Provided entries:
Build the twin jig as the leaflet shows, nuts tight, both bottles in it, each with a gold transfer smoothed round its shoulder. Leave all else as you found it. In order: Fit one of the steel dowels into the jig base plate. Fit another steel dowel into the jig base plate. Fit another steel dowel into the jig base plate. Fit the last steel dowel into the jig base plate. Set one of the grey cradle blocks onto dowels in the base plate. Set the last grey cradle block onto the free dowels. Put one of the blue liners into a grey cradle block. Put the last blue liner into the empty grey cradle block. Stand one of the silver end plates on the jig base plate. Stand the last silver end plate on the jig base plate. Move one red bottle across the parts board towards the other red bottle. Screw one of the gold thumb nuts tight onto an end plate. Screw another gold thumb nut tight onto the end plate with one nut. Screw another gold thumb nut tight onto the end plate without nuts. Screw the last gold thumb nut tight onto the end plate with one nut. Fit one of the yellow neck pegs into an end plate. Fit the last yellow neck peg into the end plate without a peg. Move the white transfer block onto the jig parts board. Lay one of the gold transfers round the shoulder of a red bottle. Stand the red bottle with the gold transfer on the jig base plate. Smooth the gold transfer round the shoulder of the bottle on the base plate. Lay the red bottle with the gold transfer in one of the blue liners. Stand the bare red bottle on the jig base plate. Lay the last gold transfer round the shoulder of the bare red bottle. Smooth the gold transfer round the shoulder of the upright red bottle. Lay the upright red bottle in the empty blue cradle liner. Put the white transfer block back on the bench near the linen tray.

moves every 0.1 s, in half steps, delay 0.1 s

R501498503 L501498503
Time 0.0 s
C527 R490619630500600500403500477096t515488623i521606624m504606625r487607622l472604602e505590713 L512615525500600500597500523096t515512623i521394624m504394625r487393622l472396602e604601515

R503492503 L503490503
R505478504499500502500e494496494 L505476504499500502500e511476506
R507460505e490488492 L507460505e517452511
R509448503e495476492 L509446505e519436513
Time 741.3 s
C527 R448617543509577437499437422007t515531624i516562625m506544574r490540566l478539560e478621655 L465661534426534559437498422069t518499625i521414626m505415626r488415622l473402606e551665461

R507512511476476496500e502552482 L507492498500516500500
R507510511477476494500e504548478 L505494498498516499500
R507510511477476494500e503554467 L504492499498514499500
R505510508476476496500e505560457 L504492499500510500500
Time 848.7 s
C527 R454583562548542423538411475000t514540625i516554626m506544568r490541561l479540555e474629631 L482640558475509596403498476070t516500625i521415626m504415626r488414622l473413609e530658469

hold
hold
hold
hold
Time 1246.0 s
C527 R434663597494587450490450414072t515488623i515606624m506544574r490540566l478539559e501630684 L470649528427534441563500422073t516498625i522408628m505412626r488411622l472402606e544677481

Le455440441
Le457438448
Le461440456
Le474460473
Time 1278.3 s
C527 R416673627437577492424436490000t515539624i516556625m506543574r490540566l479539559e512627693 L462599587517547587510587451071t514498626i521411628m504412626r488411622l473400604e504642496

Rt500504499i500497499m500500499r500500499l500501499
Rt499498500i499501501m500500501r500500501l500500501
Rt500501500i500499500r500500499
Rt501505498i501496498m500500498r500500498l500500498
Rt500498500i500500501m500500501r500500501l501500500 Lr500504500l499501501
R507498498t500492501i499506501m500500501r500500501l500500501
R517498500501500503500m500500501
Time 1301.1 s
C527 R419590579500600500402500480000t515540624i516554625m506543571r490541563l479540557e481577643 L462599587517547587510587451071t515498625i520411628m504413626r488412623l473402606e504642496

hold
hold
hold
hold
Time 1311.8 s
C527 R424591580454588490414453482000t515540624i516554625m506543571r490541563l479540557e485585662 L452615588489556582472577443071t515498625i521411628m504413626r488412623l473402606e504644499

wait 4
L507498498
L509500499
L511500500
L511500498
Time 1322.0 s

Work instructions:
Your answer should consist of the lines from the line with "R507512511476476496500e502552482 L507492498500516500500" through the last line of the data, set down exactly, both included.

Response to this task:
R507512511476476496500e502552482 L507492498500516500500
R507510511477476494500e504548478 L505494498498516499500
R507510511477476494500e503554467 L504492499498514499500
R505510508476476496500e505560457 L504492499500510500500
Time 848.7 s
C527 R454583562548542423538411475000t514540625i516554626m506544568r490541561l479540555e474629631 L482640558475509596403498476070t516500625i521415626m504415626r488414622l473413609e530658469

hold
hold
hold
hold
Time 1246.0 s
C527 R434663597494587450490450414072t515488623i515606624m506544574r490540566l478539559e501630684 L470649528427534441563500422073t516498625i522408628m505412626r488411622l472402606e544677481

Le455440441
Le457438448
Le461440456
Le474460473
Time 1278.3 s
C527 R416673627437577492424436490000t515539624i516556625m506543574r490540566l479539559e512627693 L462599587517547587510587451071t514498626i521411628m504412626r488411622l473400604e504642496

Rt500504499i500497499m500500499r500500499l500501499
Rt499498500i499501501m500500501r500500501l500500501
Rt500501500i500499500r500500499
Rt501505498i501496498m500500498r500500498l500500498
Rt500498500i500500501m500500501r500500501l501500500 Lr500504500l499501501
R507498498t500492501i499506501m500500501r500500501l500500501
R517498500501500503500m500500501
Time 1301.1 s
C527 R419590579500600500402500480000t515540624i516554625m506543571r490541563l479540557e481577643 L462599587517547587510587451071t515498625i520411628m504413626r488412623l473402606e504642496

hold
hold
hold
hold
Time 1311.8 s
C527 R424591580454588490414453482000t515540624i516554625m506543571r490541563l479540557e485585662 L452615588489556582472577443071t515498625i521411628m504413626r488412623l473402606e504644499

wait 4
L507498498
L509500499
L511500500
L511500498
Time 1322.0 s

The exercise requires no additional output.